Being a Boss at Your Own Boss.

I had to realize that being your own boss means you need to also safeguard and protect your employees. In a one man company, that employee is you – or in this case my employee is me. In Corporate America I’d have never been treated this way nor would my employer have allowed me to be mistreated so I understood that two things were happening: 1) I was allowing myself to be treated this way and 2) As my own boss I needed to safeguard myself – from committing suicide.

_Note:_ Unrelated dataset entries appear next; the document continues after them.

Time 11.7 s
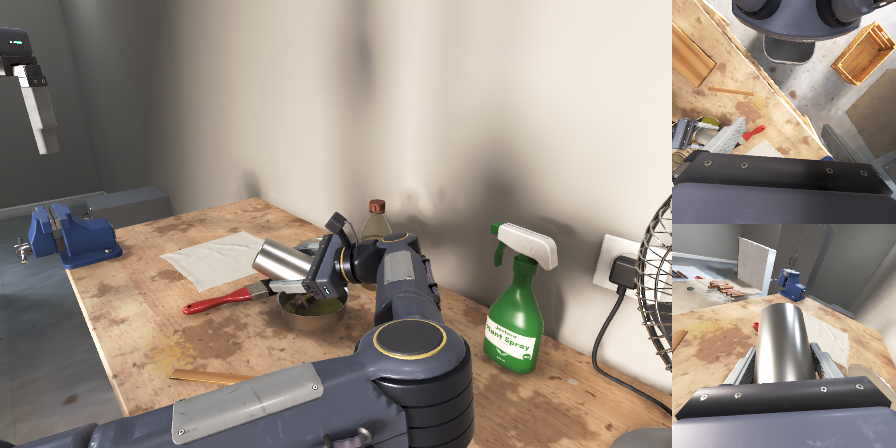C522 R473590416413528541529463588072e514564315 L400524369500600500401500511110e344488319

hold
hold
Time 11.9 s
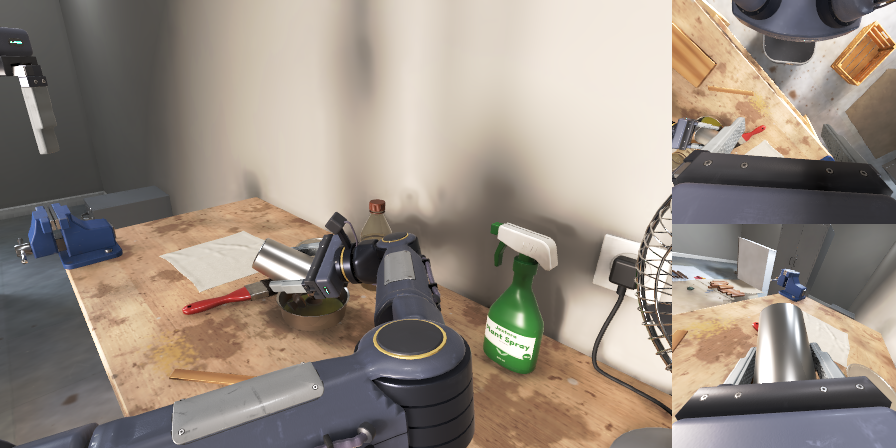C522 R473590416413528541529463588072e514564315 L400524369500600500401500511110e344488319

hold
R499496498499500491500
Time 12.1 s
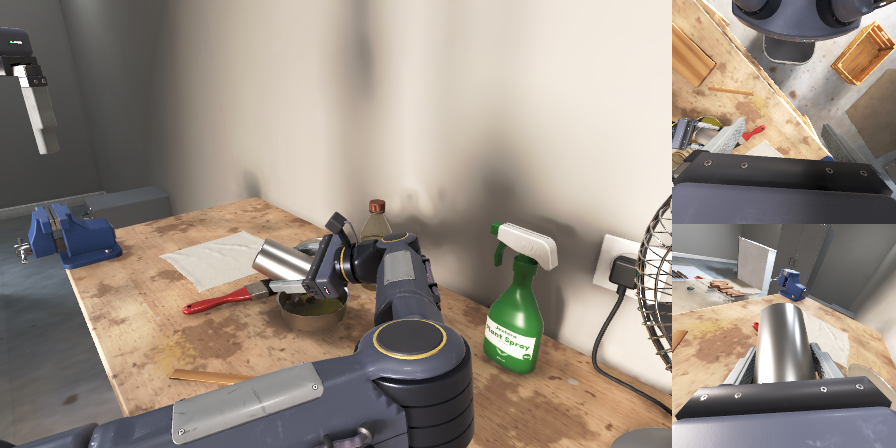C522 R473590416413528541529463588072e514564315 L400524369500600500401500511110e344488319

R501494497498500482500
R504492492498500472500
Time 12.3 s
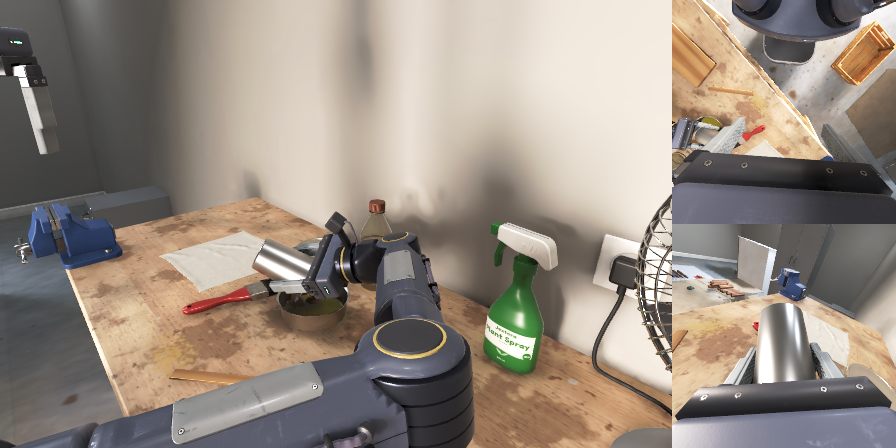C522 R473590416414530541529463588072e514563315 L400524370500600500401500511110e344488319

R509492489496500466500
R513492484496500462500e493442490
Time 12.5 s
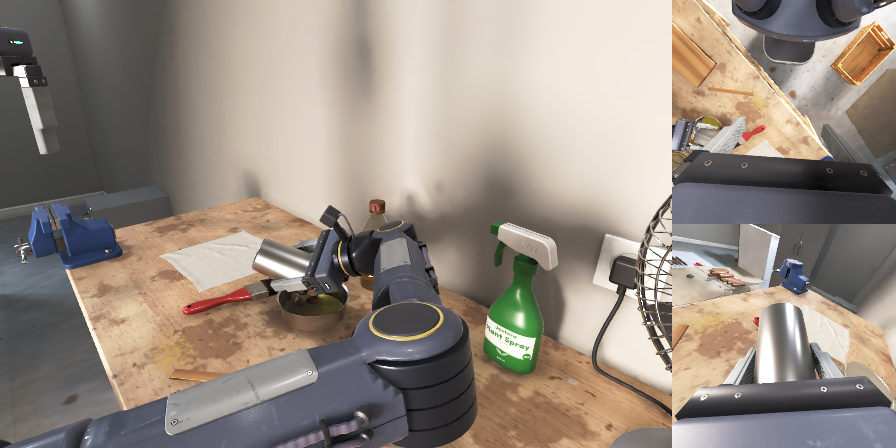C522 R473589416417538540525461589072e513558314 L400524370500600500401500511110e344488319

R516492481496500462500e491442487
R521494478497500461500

I also realized that desiring to commit suicide can be a mental health issue but not necessarily a personal one. You have to be your own Employee Assistance Program (EAP) and figure out if it’s your job or your personal life causing the problem. It can be vocationally driven – there are plenty of business owners who have taken their own lives for business reasons and not personal. Either way though you have to figure out what help looks like – counseling, therapy, spiritual help, or something. I thought about spiritual help.

Living in the south (the buckle of the bible belt) professional therapy is not spoken of much in church – if not totally taboo all together and if present at all, largely  given lip service in favor of ‘we’ll pray for you’ or ‘you life isn’t fully surrendered to God’ or some other equivalent words. I even reached out asking for a referral for a therapist twice – once I was told it wasn’t believed in and the other time I was just ignored. I finally got an answer after a follow up email but by then it was a bit late. I realized fast that what I needed would not be found in the church – it would be found by realizing I needed to take charge of me and not blame everyone else or seek help from a house of worship. The pandemic caused mental health to come to the forefront at some churches but it has just as quickly faded away. It’s something I would have to resolve on my own with both change in my own life and communicating with others.

Communicating boundaries and expecting them to be followed was not enough. I had to literally drop some clients, let some clients drop me, and accept a revenue drop in favor of my mental health. I had to take out two expensive loans I’m still paying down and ask for help for my cat home a little more often because installment payments on things to keep my cat home running were things I thought I could afford, decisions made when revenue was higher.  But changing how I did business was the best thing I ever did. I started to feel better – I believe because I took control, truly looked out for my employee (me), and wasn’t afraid of the revenue drop. Things got better.

Revenue Down, Mental Health Up

Now in at the end of the first quarter of 2022 I can say that I haven’t had the desire to put a gun to my head due to work. My revenue is down 17% each month and things are a little tighter but I am doing much better with my mental health. The slate of clients I have now is cherry picked of people who largely understand that a work life balance is something that has to happen when one is their own employer and a responsibility that I have to safeguard. Money’s tighter for sure but so is my mental health.

The National Suicide Prevention Lifeline is a United States-based suicide prevention network of over 160 crisis centers that provides 24/7 service via a toll-free hotline with the number 1-800-273-8255. It is available to anyone in suicidal crisis or emotional distress.